In a specific embodiment of the invention, the iron-chromium alloy
comprises iron in the range of about 71.8% to about 75.0%, chromium
in the range of about 20.0% to about 22.0%, aluminum in the range
of about 5.0% to about 6.0%, and lanthanum and cerium in the
combined range of about 0.02% to about 0.15%.

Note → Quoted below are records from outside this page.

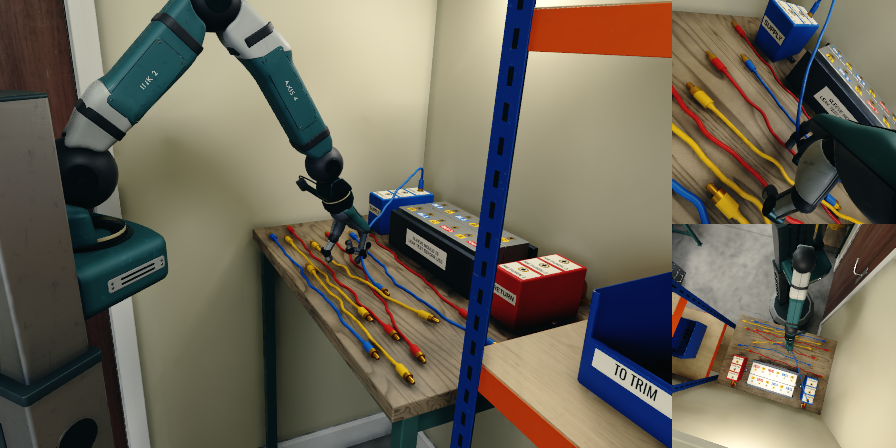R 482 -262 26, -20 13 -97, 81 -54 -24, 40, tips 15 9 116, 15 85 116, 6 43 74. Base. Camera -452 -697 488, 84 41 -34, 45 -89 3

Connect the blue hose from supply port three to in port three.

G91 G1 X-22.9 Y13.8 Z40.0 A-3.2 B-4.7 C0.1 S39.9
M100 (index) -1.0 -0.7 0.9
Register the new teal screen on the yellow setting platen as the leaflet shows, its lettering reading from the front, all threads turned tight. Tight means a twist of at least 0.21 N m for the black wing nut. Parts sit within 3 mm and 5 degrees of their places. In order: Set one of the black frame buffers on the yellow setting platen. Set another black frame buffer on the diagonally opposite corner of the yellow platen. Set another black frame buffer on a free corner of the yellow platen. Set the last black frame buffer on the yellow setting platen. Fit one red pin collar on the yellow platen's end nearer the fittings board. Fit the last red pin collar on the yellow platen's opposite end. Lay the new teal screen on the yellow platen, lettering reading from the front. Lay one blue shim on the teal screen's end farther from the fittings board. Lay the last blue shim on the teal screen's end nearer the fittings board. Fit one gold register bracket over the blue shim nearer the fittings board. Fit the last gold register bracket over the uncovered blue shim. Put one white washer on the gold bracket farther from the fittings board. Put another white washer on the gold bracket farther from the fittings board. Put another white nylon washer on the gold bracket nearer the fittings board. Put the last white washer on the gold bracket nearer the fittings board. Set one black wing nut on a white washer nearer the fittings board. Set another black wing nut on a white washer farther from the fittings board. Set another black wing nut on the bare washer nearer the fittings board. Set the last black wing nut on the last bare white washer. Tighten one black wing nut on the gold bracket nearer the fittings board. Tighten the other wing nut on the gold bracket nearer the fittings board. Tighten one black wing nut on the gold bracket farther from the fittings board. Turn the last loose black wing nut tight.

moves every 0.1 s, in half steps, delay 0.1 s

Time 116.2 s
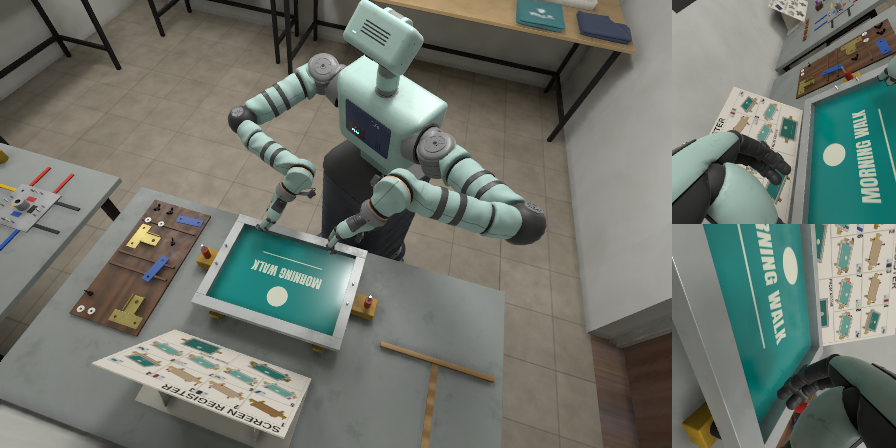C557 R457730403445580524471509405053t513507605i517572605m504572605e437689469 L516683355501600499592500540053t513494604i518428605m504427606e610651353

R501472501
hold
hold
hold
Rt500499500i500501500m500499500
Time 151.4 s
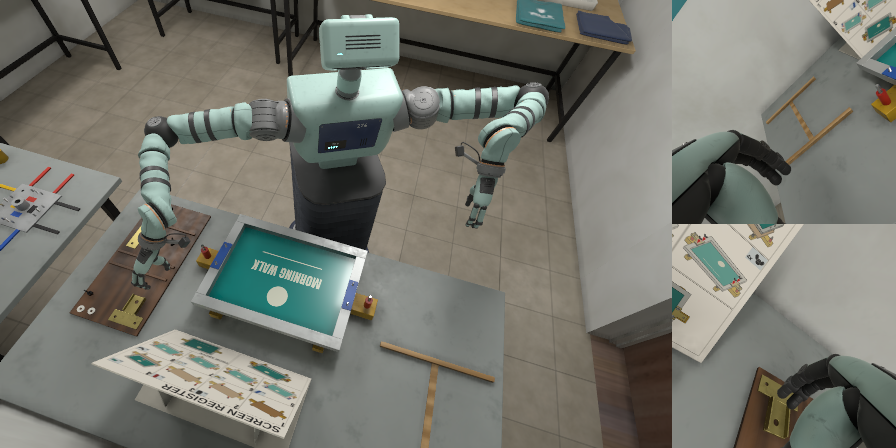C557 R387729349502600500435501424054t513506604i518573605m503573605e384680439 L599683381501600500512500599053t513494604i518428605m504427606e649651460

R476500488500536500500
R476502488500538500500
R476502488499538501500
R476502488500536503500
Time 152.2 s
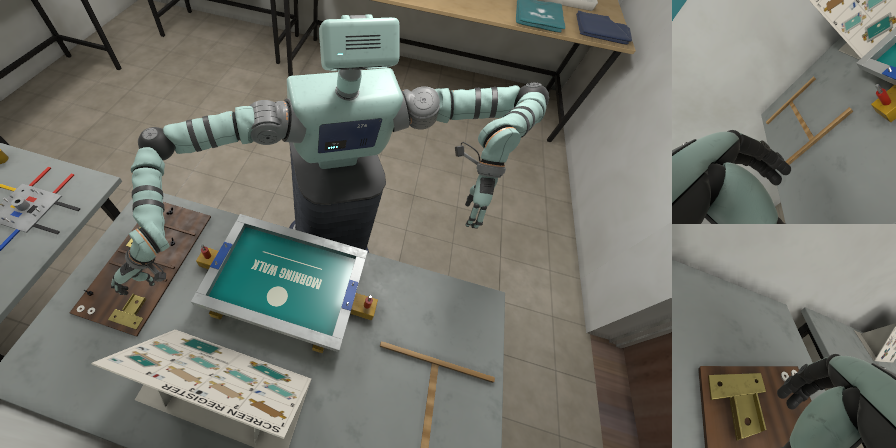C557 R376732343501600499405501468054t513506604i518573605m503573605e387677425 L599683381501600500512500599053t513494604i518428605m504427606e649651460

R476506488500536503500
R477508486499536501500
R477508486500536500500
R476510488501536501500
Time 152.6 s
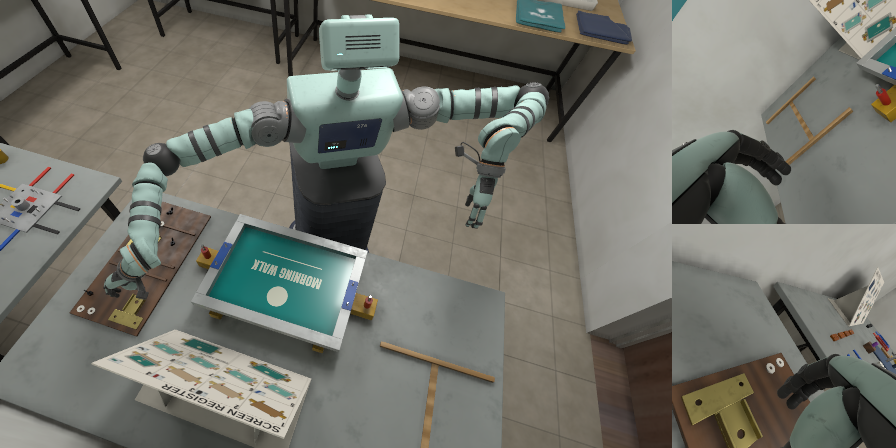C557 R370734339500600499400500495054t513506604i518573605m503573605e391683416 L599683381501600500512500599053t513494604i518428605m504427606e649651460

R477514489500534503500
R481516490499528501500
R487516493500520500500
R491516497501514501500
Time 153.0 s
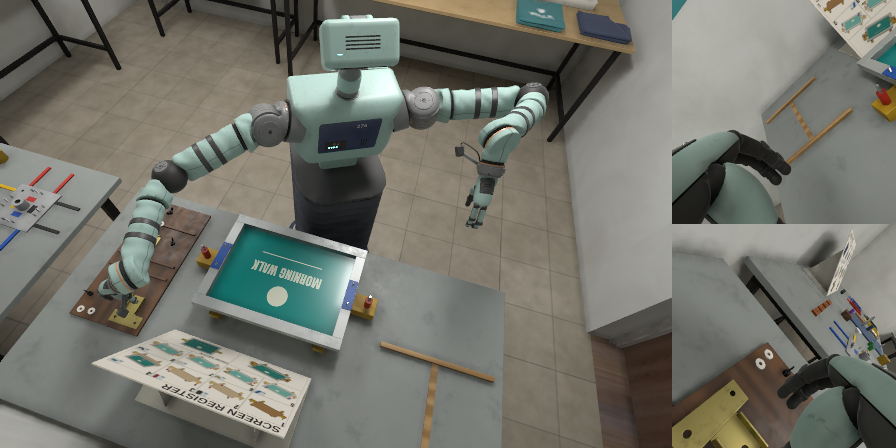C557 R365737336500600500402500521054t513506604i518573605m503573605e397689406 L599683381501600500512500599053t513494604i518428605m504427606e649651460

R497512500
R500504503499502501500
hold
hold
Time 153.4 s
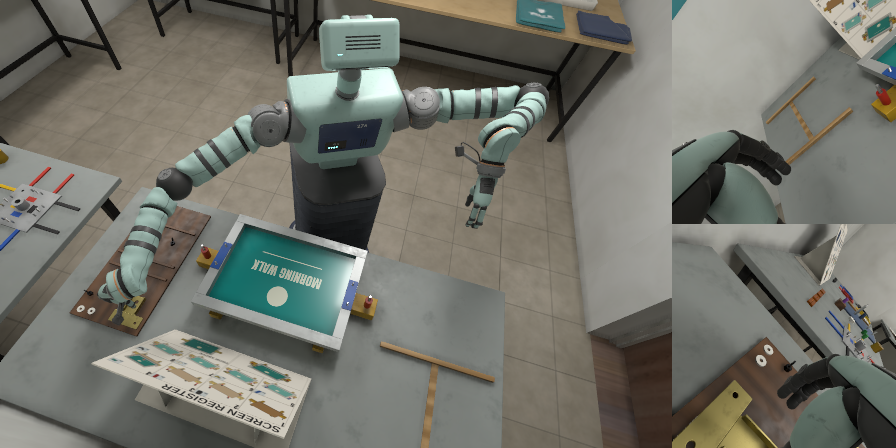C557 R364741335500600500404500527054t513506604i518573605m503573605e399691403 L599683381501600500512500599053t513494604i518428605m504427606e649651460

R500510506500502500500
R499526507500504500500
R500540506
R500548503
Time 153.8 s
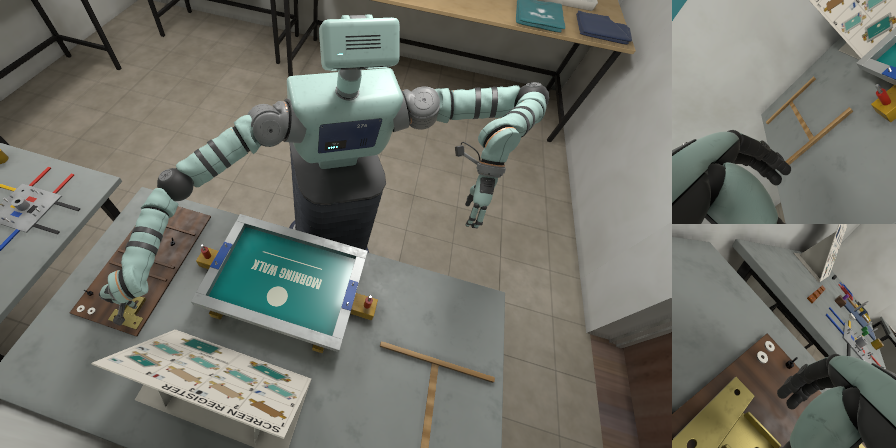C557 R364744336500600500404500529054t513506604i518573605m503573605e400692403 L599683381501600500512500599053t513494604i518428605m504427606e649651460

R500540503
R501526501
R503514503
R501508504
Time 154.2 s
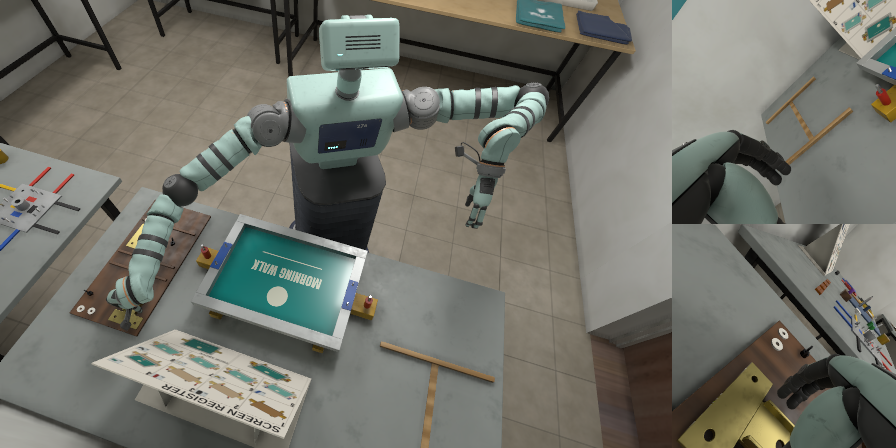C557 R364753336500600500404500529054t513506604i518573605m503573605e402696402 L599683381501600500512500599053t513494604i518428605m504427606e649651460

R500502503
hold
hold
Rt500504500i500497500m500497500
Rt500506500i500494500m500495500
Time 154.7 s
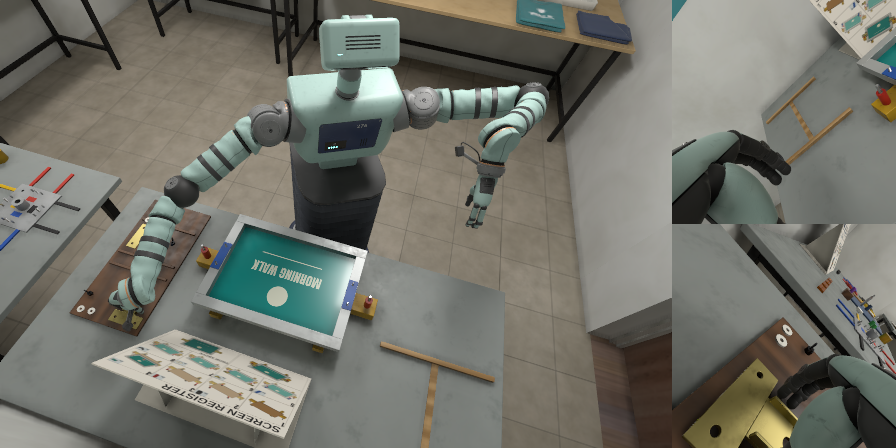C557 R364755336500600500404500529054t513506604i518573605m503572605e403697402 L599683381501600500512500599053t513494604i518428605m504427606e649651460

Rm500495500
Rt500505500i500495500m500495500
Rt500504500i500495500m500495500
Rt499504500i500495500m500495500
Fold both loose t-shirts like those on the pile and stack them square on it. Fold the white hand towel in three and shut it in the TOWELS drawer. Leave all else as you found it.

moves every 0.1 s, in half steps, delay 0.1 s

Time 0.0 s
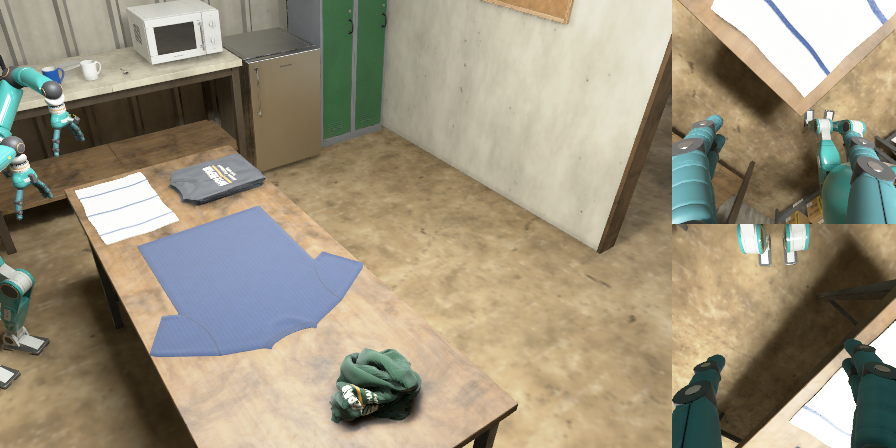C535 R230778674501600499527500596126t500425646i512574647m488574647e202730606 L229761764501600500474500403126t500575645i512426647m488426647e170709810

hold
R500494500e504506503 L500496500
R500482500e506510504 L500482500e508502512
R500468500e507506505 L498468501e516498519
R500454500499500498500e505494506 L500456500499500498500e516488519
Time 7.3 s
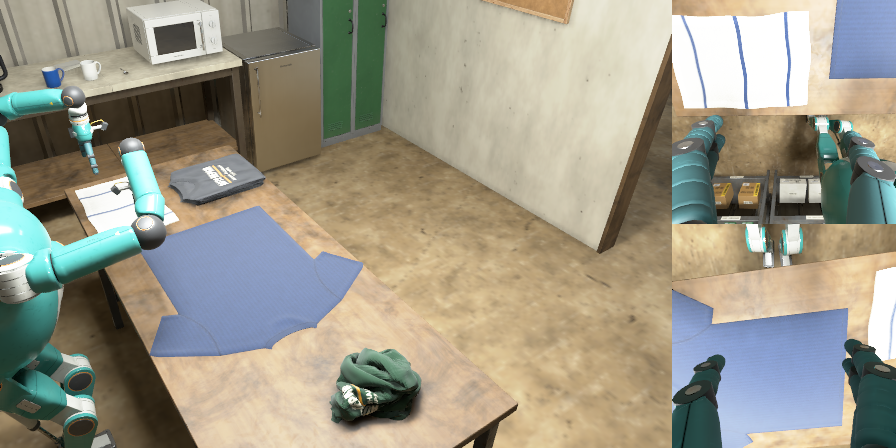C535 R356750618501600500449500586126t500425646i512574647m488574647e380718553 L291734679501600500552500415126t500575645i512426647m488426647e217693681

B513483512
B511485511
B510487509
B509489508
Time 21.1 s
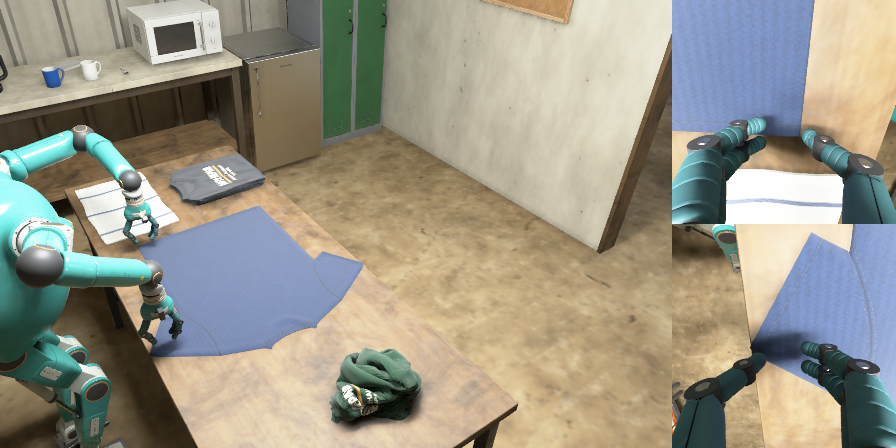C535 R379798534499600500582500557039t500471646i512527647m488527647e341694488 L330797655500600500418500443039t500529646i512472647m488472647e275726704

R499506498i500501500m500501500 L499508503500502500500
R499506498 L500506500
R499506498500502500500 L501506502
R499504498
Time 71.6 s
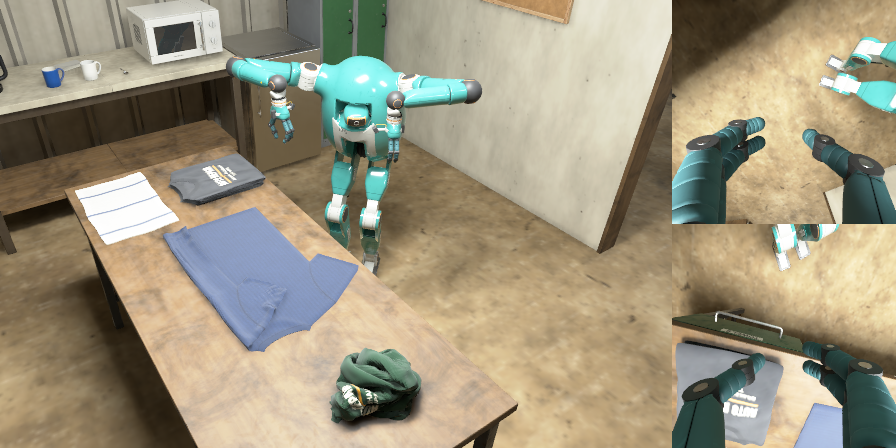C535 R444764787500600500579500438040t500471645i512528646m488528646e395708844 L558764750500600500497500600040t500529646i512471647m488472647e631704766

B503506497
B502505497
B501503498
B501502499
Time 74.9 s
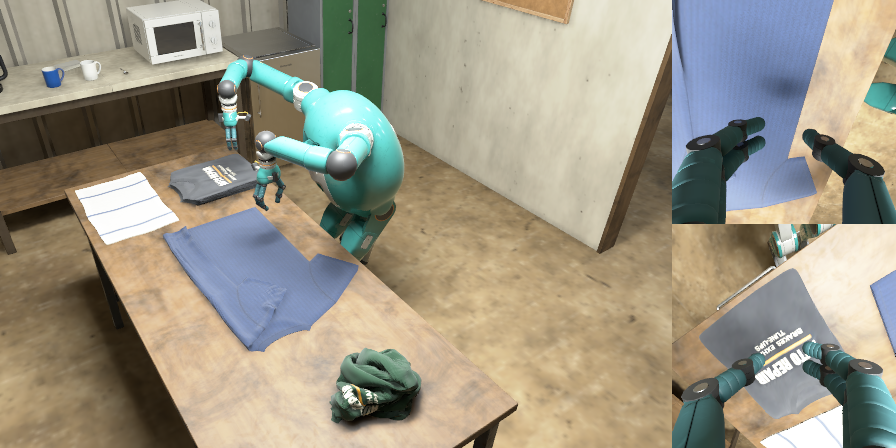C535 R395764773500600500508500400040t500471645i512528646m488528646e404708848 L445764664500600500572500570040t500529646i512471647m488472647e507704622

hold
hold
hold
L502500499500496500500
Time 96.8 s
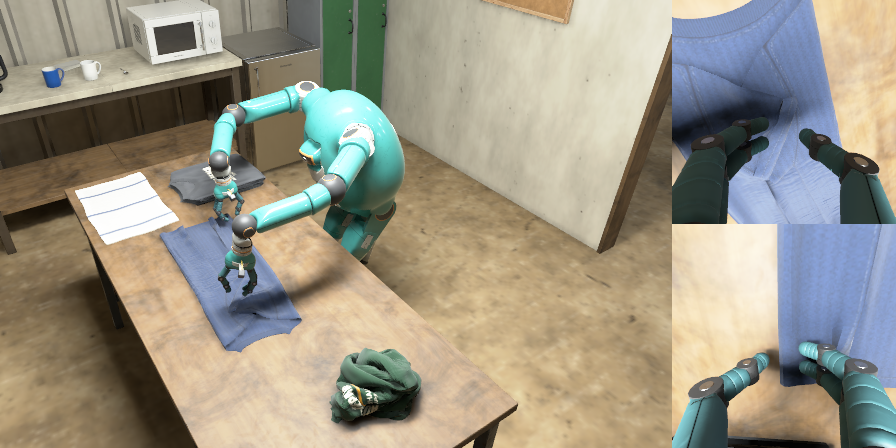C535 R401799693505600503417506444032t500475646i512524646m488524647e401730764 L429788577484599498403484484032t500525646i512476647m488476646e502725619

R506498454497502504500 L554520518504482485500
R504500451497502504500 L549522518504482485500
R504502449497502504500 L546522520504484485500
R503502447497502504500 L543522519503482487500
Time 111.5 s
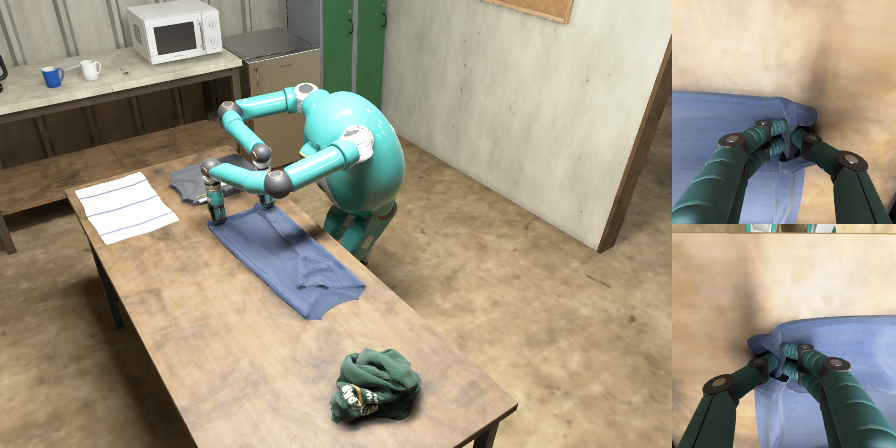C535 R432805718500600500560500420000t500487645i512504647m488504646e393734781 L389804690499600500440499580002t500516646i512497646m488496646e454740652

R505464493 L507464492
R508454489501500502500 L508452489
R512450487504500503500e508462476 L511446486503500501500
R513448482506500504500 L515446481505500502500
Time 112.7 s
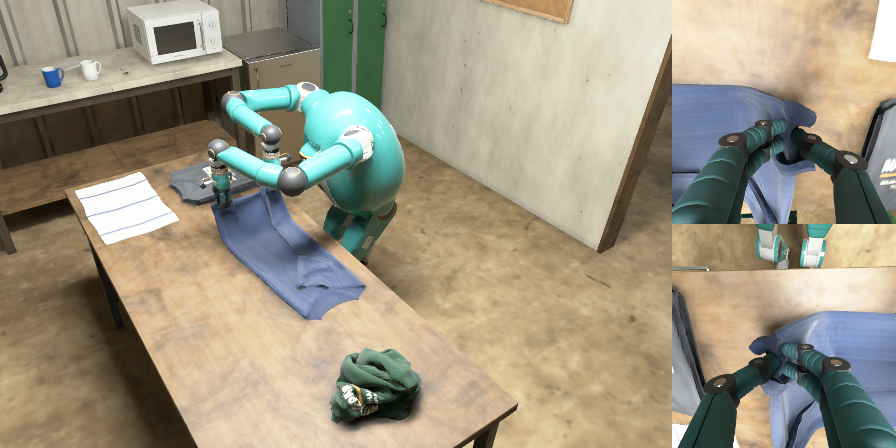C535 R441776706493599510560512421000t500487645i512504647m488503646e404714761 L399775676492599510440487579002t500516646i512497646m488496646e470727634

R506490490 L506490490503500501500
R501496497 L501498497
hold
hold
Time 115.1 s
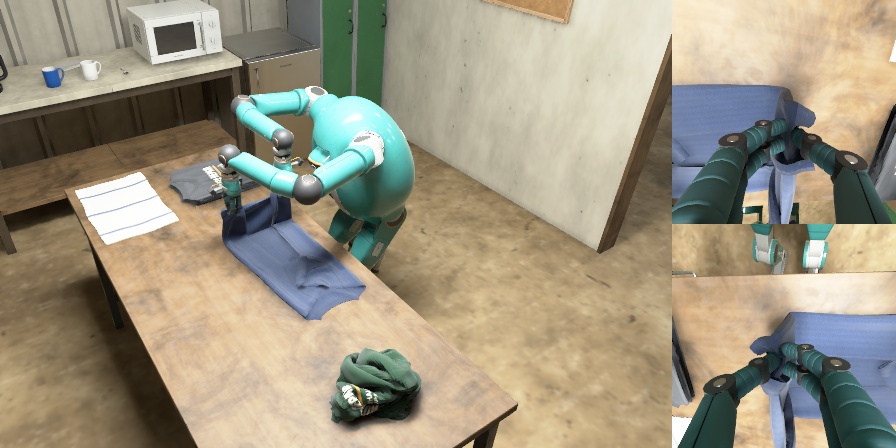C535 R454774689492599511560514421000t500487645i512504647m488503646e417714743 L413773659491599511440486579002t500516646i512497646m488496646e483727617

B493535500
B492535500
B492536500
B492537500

[0034] In another embodiment, the iron-chromium alloy comprises
iron in the range of about 76 weight % to about 80 weight %,
chromium in the range of about 14 weight % to about 17%, aluminum
in the range of about 5 weight % to about 6 weight %, carbon up to
about 0.5 weight %, manganese up to about 1 weight %, silicon up to
about 1 weight % and sulfur up to about 0.5 weight %. Another
specific embodiment of the iron-chromium alloy comprises iron in
the range of about 75.9% to about 80.3%, chromium in the range of
about 14.7% to about 16.4%, aluminum in the range of about 5.0% to
about 6.0%, carbon up to about 0.08%, manganese up to about 0.8%,
silicon up to about 0.8% and sulfur up to about 0.01%.
[0035] In one embodiment, the iron-based alloy has a density in the
range of about 6.9 g/cm.sup.3 to about 7.2 g/cm.sup.3.
[0036] The catalyst substrates are typically in the form of a
honeycomb substrate 300 as shown in FIG. 3. The honeycomb 300 has
an outer surface 302, and a plurality of channels 301 extending
from an inlet end 304 to an outlet end 306. The channels 301 extend
longitudinally along the axial length of the honeycomb and are
bounded by wall elements. Typically, honeycombs are made from an
aluminum metal.
[0037] The honeycomb 300 channels 301 are typically coated with
catalytic material in the form of a washcoat. In this regard, a
slurry can be prepared by means known in the art such as combining
the appropriate amounts of the catalyst of this invention in powder
form, with water. The resultant slurry is ball-milled to form a
usable slurry. This slurry can now be used to deposit a thin film
or coating of catalyst of this invention onto the monolithic
carrier by means well known in the art. Optionally, an adhesion aid
such as alumina, silica, zirconium silicate, aluminum silicates,
zirconium acetate, organic polymers or silicones can be added in
the form of an aqueous slurry or solution. A common method involves
dipping the monolithic carrier into said slurry, blowing out the
excess slurry, drying and calcining in air at a temperature of
about 450.degree. C. to about 600.degree. C. for about 1 to about 4
hours. This procedure can be repeated until the desired amount of
catalyst of this invention is deposited on said monolithic
honeycomb carrier. It is desirable that the catalyst of this
invention be present on the monolithic carrier in an amount in the
range of about 1-4 g of catalyst per in.sup.3 of carrier volume and
preferably from about 1.5-3 g/in.sup.3.
[0038] The specific catalyst utilized according to embodiments of
the invention can be any catalyst that is suitable for treating
aircraft cabin air. In one or more embodiments the catalyst
includes a component such as Au, Ag, Ir, Pd, Pt, Rh, Ni, Co, Mn,
Cu, Fe, vanadia, zeolite, titania, ceria and mixtures thereof and
other compositions known for removing ozone, VOCs, NOx and other
pollutants. These compositions can be used in metal or oxide form.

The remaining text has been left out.